Она бросила взгляд на дверь в палату и подошла ко мне. В авоське позвякивали бутылки с кефиром и соками. Мы помолчали.
— Совсем не похож на мать… — сказала она, разглядывая меня в упор выцветшими синими глазами.
— А я весь в отца, — сказал я и неожиданно для себя предложил ей взглянуть на фотографию отца из журнала, благо я носил ее с собой. Никольская с интересом разглядывала папино лицо.
— Да, ты действительно похож на него, — вымолвила она и заплакала. — Женечка… Врачи говорят, нет надежды. Печень разрушена. Никто не любил Женечку так, как я любила… таким, каков он есть, со всеми его слабостями и недостатками. Когда он понял, что пропал, предлагал мне развестись-, чтоб не казнилась я, на него глядя. Но разве я брошу его? В горе и радости…
В коридор вышла побледневшая мама.
— Скорее!
Никольская бросилась в палату. Мы молча постояли в коридоре у окна — минут пять, мама хотела успокоиться. Дверь из палаты стремительно открылась. Бедная женщина встала на пороге…

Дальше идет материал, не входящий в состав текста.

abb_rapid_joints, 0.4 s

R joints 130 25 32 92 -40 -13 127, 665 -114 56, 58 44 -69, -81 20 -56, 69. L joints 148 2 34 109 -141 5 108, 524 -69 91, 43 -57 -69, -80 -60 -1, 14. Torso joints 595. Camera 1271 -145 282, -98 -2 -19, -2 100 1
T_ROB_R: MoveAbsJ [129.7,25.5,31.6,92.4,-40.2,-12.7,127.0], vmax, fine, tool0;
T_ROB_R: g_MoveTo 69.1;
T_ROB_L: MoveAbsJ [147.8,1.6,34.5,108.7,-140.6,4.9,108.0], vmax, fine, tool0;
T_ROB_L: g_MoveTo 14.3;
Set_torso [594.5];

— Врача к Женечке! — хрипло сказала она.
По коридору уже спешили врач и сестра. Наверное, вызвали их звонком.
Мы отправились домой. Мама очень устала. Друг ее юности уходил навсегда. Быть может, она чувствовала себя в чем-то виноватой?
Глава вторая
МОЙ ДРУГ АЛЕША
Мы с Алешей познакомились года три назад в зоопарке.

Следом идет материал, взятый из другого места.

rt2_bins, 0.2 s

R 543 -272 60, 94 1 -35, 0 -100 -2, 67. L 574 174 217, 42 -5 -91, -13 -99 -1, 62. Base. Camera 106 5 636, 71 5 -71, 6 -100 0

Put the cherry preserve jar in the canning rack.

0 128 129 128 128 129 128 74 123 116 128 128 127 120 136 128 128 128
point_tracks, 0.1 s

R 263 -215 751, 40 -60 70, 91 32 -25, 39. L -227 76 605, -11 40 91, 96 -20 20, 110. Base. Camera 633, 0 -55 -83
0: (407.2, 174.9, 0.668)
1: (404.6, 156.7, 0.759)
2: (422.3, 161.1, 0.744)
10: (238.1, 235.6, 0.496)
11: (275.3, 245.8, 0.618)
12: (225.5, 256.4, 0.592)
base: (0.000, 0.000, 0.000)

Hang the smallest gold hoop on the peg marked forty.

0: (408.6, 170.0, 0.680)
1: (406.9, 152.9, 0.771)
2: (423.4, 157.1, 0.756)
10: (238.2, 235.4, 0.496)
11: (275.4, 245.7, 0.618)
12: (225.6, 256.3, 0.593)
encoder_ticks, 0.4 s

Мы стояли перед клеткой с орангутангом. Собралась довольно большая толпа — детей и взрослых, все со смехом наблюдали за обезьяной.
Орангутанг чего только не выделывал: раскачивался на перекладинке, как акробат, кувыркался, строил рожи, переносился с одного угла в другой, едва касаясь рукой прутьев клетки. Видно, он понимал, что собрал зрителей, что смешит всех. Если б клетка была не столь тесной, он бы продемонстрировал, наверное, и не такое.

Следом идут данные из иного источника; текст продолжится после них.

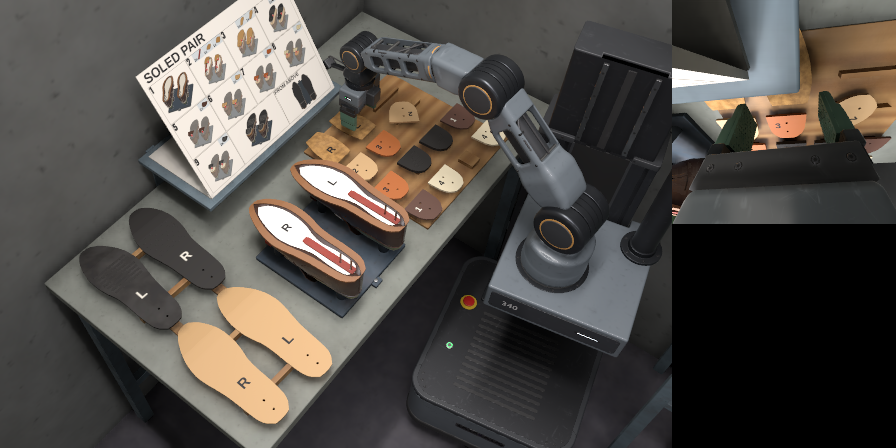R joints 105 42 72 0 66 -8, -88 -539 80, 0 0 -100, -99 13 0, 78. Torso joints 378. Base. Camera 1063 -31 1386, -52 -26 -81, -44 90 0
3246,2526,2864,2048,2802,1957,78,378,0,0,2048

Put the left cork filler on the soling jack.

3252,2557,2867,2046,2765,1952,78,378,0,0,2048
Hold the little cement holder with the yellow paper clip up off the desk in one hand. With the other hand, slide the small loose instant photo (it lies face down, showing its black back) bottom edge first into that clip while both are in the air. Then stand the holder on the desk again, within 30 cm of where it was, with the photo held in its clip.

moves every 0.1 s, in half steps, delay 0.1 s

Но в это время сторож приоткрыл на мгновение дверцу клетки и бросил внутрь охапку свежескошенной травы — она даже не успела привянуть. Пахла, как на лесной поляне в знойный летний день.
И орангутанг сразу забыл обо всем на свете. Он уже ничего не видел, кроме этой свежей травы… Он ее нюхал, касался губами, прижимал к груди. Разочарованные зрители пытались возгласами привлечь его внимание, вернуть снова к прежней игре. Орангутанг мрачно посмотрел на столпившихся у его клетки людей и повернулся к ним спиной. Немного постояв, он лег в дальнем углу, замер в тоске и неподвижности, уткнувшись в траву.